Jun 23, 2021
Triggerfish Launches Netflix's Pan-African Story Artist Lab (exclusive)
Leading South African studio Triggerfish on Wednesday announced a call for entries for a pan-African Story Artist Lab. The program is sponsored by Netflix.
Triggerfish has enjoyed terrific success with its earlier story lab programs. Malenga Mulendema, a Zambian writer who participated in the 2015 edition, developed her project Mama K's Super 4 in the lab, and it is now being produced by Triggerfish as Netflix's first original African animated series. A subsequent story lab program resulted in a nine-person all-African-women writing team working with head writer Amy Keating Rogers for Mulendema's series.

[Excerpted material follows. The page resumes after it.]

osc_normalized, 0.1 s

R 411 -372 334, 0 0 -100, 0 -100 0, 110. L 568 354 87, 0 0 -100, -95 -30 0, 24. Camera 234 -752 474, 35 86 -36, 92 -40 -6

Unlike the earlier labs which focused on writers, this new lab is aimed at story artists. “Story artists translate screenplays into animatics, the loose first version of the movie that then shapes every step of animation that follows,” says Tendayi Nyeke, a development executive at Triggerfish. “So having skilled story artists from the continent in control of how their stories are told is a gamechanger, not only in grooming the next African directors but also in giving pre-production artists the opportunity to establish their own voice as they bring African stories to life.”
Here's the broad overview of the new Story Artist Lab call:
In addition to Mama K's Team 4, it was announced last week that Triggerfish will produce Kiya and the Kimoja Heroes for eOne, Disney Junior, and Disney+. It is also the lead studio on the upcoming Disney+ sci-fi anthology Kizazi Moto: Generation Fire.
Triggerfish's first two features, Adventures in Zambezia and Khumba, sold nine million cinema tickets globally, and it also animated the 2018 Oscar-nominated short Revolting Rhymes. Last week at the Annecy animation festival, the company won the 2021 Mifa Animation Industry Award for the “pioneering role that the company has played in animation in South Africa, and Africa most widely.”